Published  Nov 28, 2017
Nov 28, 2017

Multifamily Executive

By: Barbara Ballinger

The Tower Cos., a family-owned real estate development firm in Rockville, Md., has long believed in holding on to properties for the long term. But it knows that some assets require updating, which was the case with the 30-acre, mixed-use Blairs site in downtown Silver Spring, Md., which the company developed in 1958. After commissioning a 20-year master plan, the team decided to raze the original four apartment buildings and erect in their place three landscaped, sustainable buildings containing 284 units with a focus on wellness, says Sri Velamati, Tower’s COO.

Suit the Scale
Tower and architects at Baltimore-based Design Collective planned the new buildings at different heights so that the resulting step-down effect would be more compatible with the neighborhood’s single-family homes and take advantage of views of a courtyard as well as beloved local landmark Rock Creek Park.

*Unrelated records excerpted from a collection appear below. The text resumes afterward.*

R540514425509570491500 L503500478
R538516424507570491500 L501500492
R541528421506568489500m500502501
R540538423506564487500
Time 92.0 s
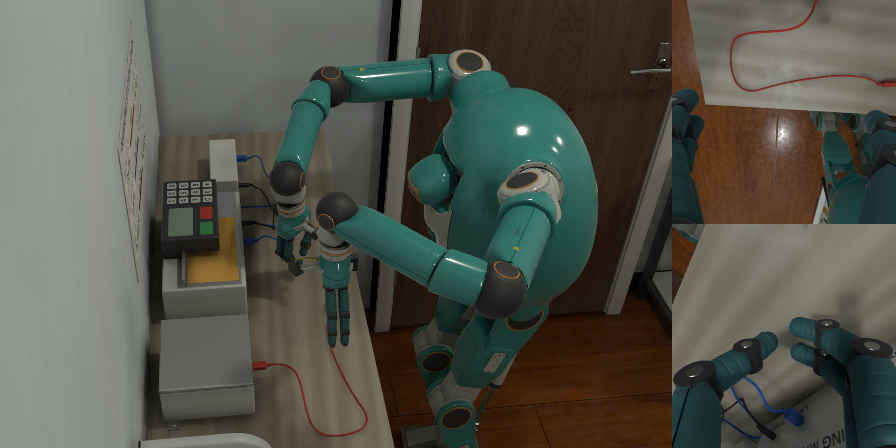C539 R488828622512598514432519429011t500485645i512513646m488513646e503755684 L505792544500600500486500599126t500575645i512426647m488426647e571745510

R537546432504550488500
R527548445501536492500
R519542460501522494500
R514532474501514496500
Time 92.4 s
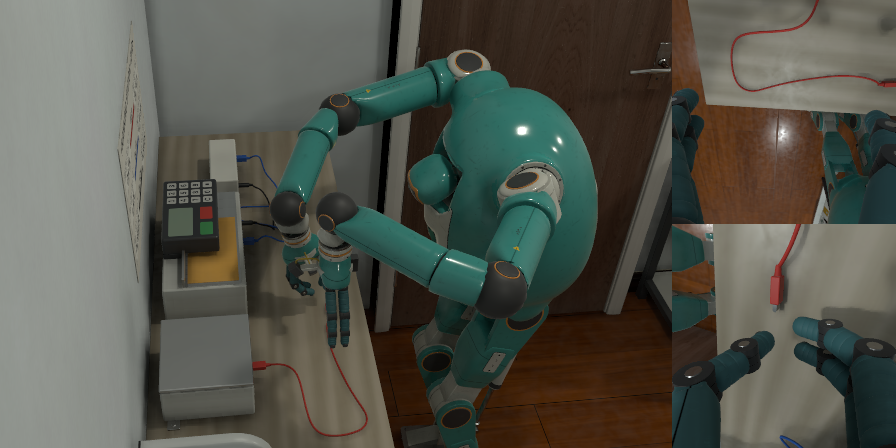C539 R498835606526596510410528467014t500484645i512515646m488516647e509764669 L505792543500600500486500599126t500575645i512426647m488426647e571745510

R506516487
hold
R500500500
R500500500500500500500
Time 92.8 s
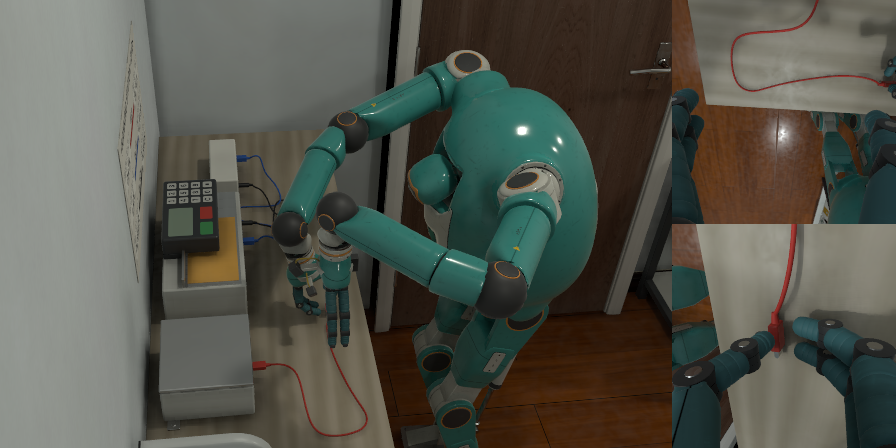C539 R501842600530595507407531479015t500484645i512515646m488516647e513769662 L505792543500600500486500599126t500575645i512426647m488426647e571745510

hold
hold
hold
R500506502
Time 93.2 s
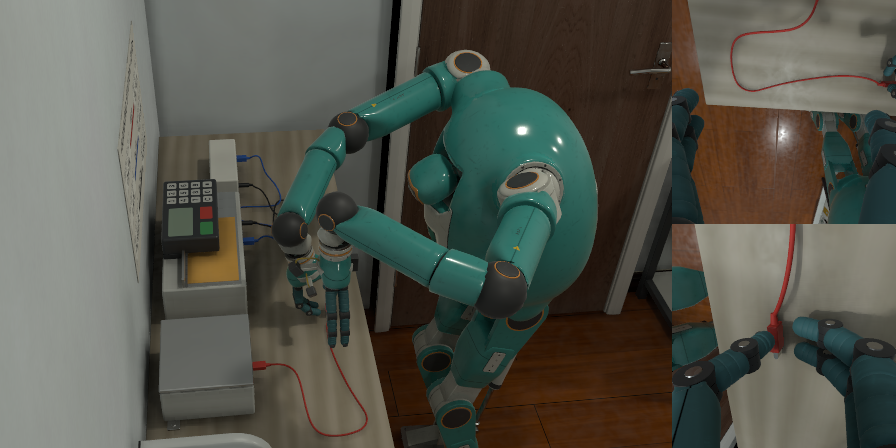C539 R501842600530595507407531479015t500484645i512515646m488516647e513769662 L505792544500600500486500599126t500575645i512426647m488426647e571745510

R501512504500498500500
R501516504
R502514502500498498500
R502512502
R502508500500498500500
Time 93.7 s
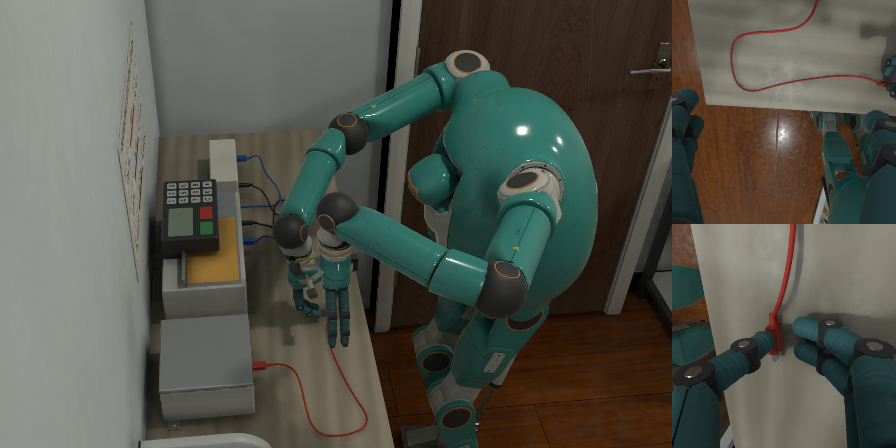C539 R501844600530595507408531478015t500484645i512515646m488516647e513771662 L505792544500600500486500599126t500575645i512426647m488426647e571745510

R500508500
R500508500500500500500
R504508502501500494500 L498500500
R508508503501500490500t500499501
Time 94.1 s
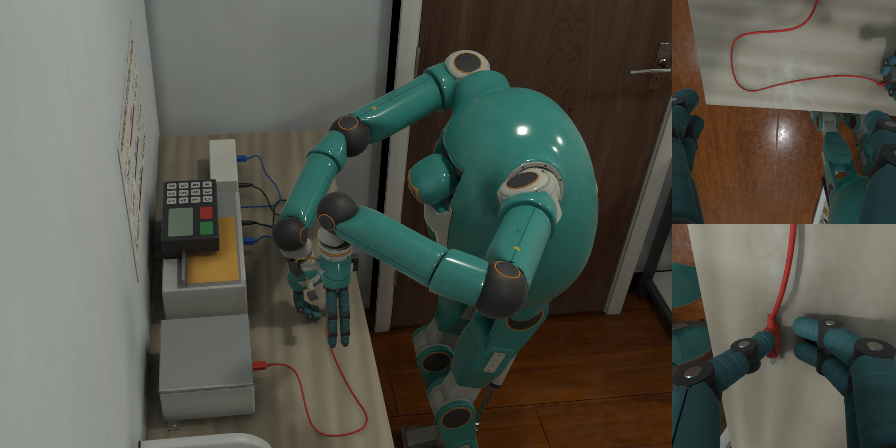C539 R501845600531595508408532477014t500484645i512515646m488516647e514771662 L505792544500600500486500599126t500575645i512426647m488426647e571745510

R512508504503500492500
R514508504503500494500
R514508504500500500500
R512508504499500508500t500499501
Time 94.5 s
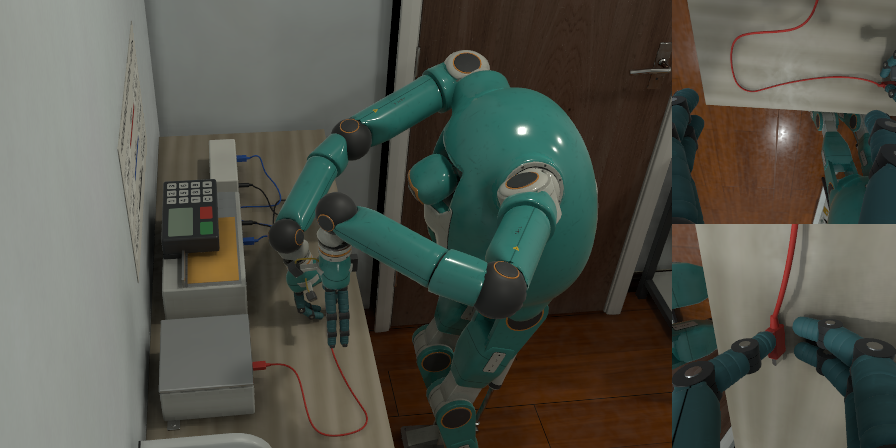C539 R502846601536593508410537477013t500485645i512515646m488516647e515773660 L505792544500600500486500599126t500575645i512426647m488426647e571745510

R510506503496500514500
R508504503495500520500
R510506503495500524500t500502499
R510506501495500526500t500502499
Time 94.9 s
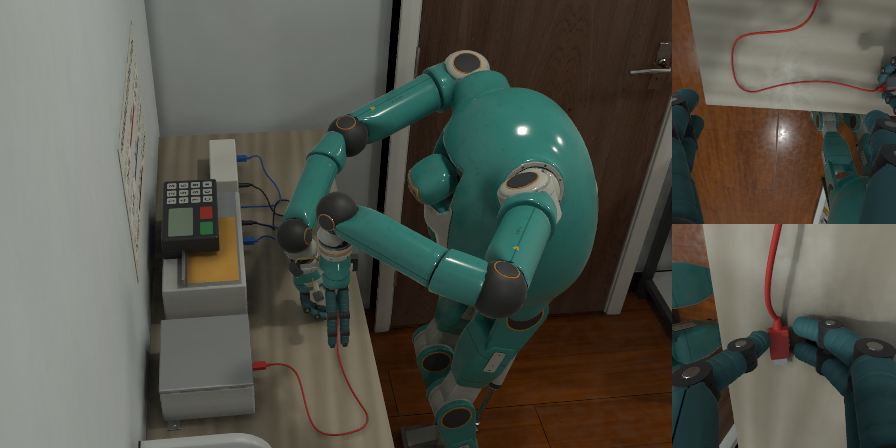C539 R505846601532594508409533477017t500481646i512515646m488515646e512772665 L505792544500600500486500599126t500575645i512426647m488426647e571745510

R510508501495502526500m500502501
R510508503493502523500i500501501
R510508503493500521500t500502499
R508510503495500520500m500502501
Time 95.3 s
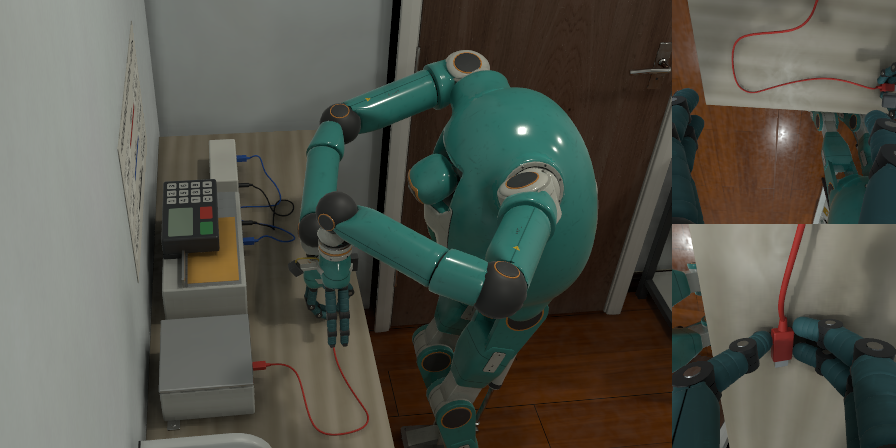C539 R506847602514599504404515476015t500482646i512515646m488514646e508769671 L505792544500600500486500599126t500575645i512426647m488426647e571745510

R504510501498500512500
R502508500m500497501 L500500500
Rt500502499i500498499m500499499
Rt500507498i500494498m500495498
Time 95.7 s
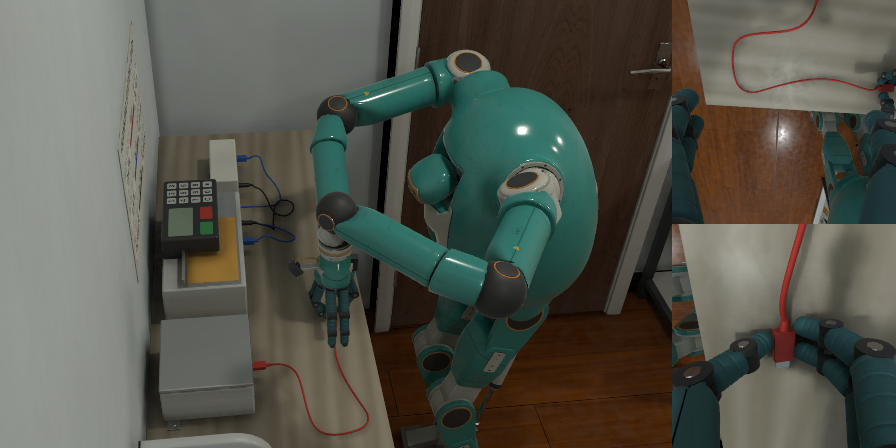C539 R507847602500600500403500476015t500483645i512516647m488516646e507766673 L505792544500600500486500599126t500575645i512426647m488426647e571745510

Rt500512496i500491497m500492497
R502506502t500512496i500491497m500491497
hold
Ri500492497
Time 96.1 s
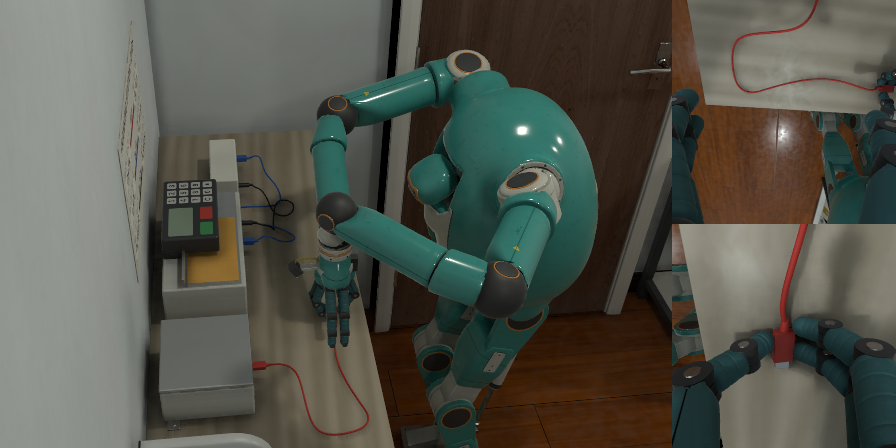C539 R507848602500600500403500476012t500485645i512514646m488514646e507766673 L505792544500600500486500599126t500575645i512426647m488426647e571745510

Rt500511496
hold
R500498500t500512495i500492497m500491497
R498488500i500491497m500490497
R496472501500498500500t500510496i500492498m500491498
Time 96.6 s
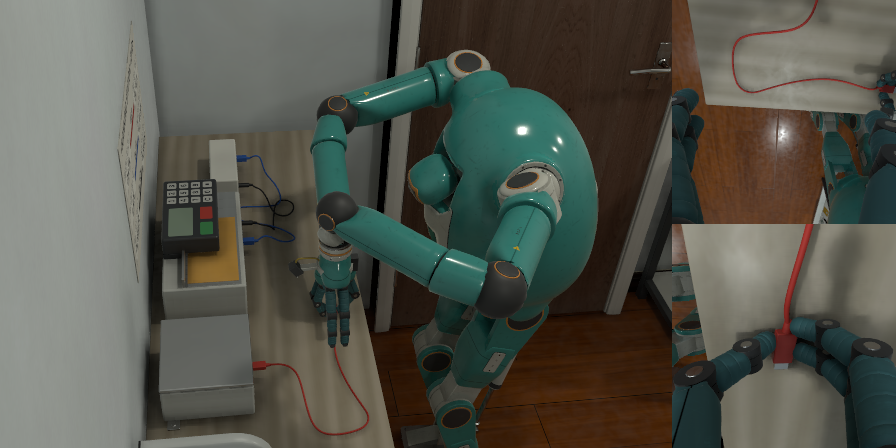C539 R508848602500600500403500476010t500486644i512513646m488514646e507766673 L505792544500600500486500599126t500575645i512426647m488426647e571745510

Parking was located underground to leave ample space for amenities and “a real lawn so people can take off their shoes and feel the earth,” says Velamati. The new buildings were constructed with lots of glazing to blur the lines between outdoors and indoors and showcase ground-level amenities that “activate the street,” says architect Michael Goodwin, a principal at Design Collective.

Integrate Wellness
Wellness has become a $3.7 trillion industry, and the developer wanted The Pearl to be a beacon for healthful living. To meet that goal, a large urban farm staffed by a farmer offers residents the option of produce deliveries. Tenants can also order chef-prepared meals and enjoy cooking demonstrations, a two-level fitness center with yoga and spinning classes oriented toward the outdoors, a swimming pool with sunken lounge and dining area atop one rooftop, and an art studio. Even a business area was designed with wellness in mind: It features long work tables—inspired by communal dining—as well as close seating rather than cubicles.

Go for the Gold
Tower has become a green-building leader since it constructed a LEED building 15 years ago. It achieved LEED Gold at The Pearl using low-E glass and bringing in natural light to more than 90% of all spaces, even at the end of hallway corridors; brick in two shades, some with an iridescent cast; a green roof with solar panels and vegetation; a dog park divided into two separate sections based on dog size; a bike room that accommodates 100 bicycles; and a location that’s just blocks from a transit station, which gave the project a high Walk Score of 88.

Expand Unit Sizes
Instead of smaller apartment units, which has been the go-to norm for developers to offset the cost of large amenity spaces, the units here are at least 100 feet larger than in comparable upscale buildings. The architects also designed them with neutral tones, crisp whites, and metal balcony railings to reflect a classic modern aesthetic rather than anything trendy, says Goodwin. The smallest, junior flat–bedroom is 475 square feet and rents for $1,800 a month; the largest unit is a 1,700-square-foot, three-bedroom for $5,000. The larger units leased up first, primarily to families and boomers who “get The Pearl’s story,” says Velamati. A second phase will be completed by 2021. It’s designed to look similar to and “talk” to the close-by Pearl but not be a mirror image, says architect Luis Bernardo.